Quote From: gooseylucyThere is a great deal of anger in the dynamics of the proposed wedding of Jay and Michelle - for now, the wedding should be cancelled and the couple should attempt a six month hiatus without contact or communication. A lifetime is a long time and the six month trade a small price to pay for "forever after".
It occurs to me that the people in this scenario are in states of arrested development - they do not have the skills to negogiate a settlement in this matter, and choose to look only at vindictive options; a common trait for children under the age of twelve.
Were I the prospective mother-in-law in this situation, I would be devastated to learn that my son would allow this treatment of me. Further, I would be heartbroken to consider that he would spend the rest of his life with such a shallow and apparently vindictive person. I would grieve for the happiness of knowing and loving grandchildren, because I would realize that the ripple effect of this mindset would contanimate everything, and there would be nothing I could do to alleviate it.
Were I the prospective bride, I might be thrilled to think I would have that kind of power over my fiancee; however, given the blessing of insight, I might be terrified to learn that my husband would be such a spineless jellyfish - might he forsake me in the same manner in the future? Or worse yet, might he forsake our children when the going gets tough?

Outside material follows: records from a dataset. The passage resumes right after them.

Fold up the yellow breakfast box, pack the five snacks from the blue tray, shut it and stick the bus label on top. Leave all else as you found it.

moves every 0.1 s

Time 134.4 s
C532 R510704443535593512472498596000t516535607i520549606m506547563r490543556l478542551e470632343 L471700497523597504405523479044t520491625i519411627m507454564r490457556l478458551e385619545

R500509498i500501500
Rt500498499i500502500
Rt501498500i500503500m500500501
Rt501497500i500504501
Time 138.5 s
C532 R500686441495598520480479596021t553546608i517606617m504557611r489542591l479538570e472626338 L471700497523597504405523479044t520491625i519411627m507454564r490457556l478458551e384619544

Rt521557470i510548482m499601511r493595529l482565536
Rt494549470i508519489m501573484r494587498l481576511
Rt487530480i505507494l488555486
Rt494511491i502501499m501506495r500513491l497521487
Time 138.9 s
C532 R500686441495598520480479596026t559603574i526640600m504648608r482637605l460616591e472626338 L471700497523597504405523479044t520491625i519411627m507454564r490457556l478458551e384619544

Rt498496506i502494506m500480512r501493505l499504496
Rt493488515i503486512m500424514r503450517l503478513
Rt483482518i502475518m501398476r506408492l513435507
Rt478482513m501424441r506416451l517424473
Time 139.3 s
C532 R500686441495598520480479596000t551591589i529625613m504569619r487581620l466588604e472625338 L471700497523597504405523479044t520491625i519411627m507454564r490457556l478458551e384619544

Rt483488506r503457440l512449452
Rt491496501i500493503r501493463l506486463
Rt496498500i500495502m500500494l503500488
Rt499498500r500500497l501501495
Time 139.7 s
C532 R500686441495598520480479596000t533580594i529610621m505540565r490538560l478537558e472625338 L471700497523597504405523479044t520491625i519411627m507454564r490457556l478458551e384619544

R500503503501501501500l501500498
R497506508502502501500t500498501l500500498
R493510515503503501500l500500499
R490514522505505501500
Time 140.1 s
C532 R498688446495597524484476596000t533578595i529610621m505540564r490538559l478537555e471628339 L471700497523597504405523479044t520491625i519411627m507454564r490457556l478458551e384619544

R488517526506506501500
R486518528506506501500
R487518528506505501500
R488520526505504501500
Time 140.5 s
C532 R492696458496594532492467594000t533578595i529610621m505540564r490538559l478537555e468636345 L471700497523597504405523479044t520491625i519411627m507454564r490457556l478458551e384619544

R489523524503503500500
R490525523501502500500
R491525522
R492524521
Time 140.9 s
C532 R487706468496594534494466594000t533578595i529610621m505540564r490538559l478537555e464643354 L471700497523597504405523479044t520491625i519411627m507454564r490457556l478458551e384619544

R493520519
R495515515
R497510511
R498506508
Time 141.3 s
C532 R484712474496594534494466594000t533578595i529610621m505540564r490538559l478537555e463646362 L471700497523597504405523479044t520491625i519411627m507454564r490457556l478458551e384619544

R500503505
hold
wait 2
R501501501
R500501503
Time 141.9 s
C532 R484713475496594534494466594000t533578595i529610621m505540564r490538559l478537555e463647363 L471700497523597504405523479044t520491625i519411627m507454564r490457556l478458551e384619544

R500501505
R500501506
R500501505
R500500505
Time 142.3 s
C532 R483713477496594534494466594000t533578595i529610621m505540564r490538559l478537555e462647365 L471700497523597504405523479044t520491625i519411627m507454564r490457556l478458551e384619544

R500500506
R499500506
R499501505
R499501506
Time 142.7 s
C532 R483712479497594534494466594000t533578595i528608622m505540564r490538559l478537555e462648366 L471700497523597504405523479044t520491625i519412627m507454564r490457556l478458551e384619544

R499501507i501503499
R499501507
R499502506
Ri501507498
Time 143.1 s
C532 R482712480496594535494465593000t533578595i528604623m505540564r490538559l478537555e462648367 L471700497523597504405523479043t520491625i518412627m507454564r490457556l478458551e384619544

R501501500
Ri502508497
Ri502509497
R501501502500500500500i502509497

Were I the prospective groom, I might be thinking that I am doing the right thing for the time being, but at the same time I might be repelled at the selfishness of the woman I plan to marry. I might wonder at her narcissism, and how it would effect our life together and the lives of our children. I might be thinking for the present that I can "fix" the in-law problem at a later date (after all, hasn't Mom always backed my plate?), but I really need someone to tell me that I can never unring the bell; that even if it resolves in some manner in the future, I would have failed everyone concerned, even the unborn.
When the going gets tough, the tough get going - the sissies flunk out! Sadly, often they (the sissies) don't have the maturity to recognize their failures or even consider them. There is no reality but their own, nothing important but themselves. Ultimately, they wind up alone.
I can see how easily this situation can occur, especially if the mother sees the bride as being even slightly manipulative and even hints to her son that he needs to stand up for his mother or be wise to the ways of some manipulative women. Instead of calling someone manipulative, I prefer to use the word immature. I think some of us forget that we all were immature and exhibited immature behavior in one way shape or form at different times in our lives, even way into adulthood. In other words, we all get old, but not everyone matures or even matures at the same rate. I'm certain I still have some things to work on.
I went through a similar situation, which I believe started when my son's girlfriend sent him to ask a favor of me and I put a condition on it which she did not like. Trouble like this begins when the son is put in the middle instead of the two people involved (mother and girlfriend) talk about the issue (whatever it may be). If my son's girlfriend would have asked me instead of having my son ask, I would have had more respect for her and would have been able to tell her what I thought. However, she knew she was asking a huge favor and thought I wouldn't be able to turn him down. Her behavior changed towards me immediately because she was forced to take some responsibility to act on my request in order for her favor to be granted. After much pouting on her part, she did what I asked and I did what she requested.
I could see then that this could become a huge problem if this type of behavior continued, so I decided that I was not going to put my son in the middle of discussions between his girlfriend and me, mostly because something is usually lost in the translation, and sometimes added. I have since then spoken to her about behavior that I thought was inappropriate for a girlfriend versus a spouse, and she has since then apologized for being spoiled and giving me a hard time. We both hugged and now have a relationship to build on between us instead of expecting my son to be the go between. I have more respect for her because she was able to admit that my concerns were legitimate. She thought I was jealous of her relationship with my son and I told her that was the farthest thing from the truth. I would never stand in the way of his happiness, even if I thought he was making a mistake. Believe me, the last thing I want is the responsibility for his decisions. If he makes bad decisions, he suffers the consequences, not me. Likewise, if I make a bad judgement call, I certainly don't want him to suffer the consequences of that either.
It's not easy letting our children go. We are so used to protecting them. I have vowed to stop giving unsolicited advice (I have a tendency to do this with all of my children) and give them some space to grow and work things out on their own.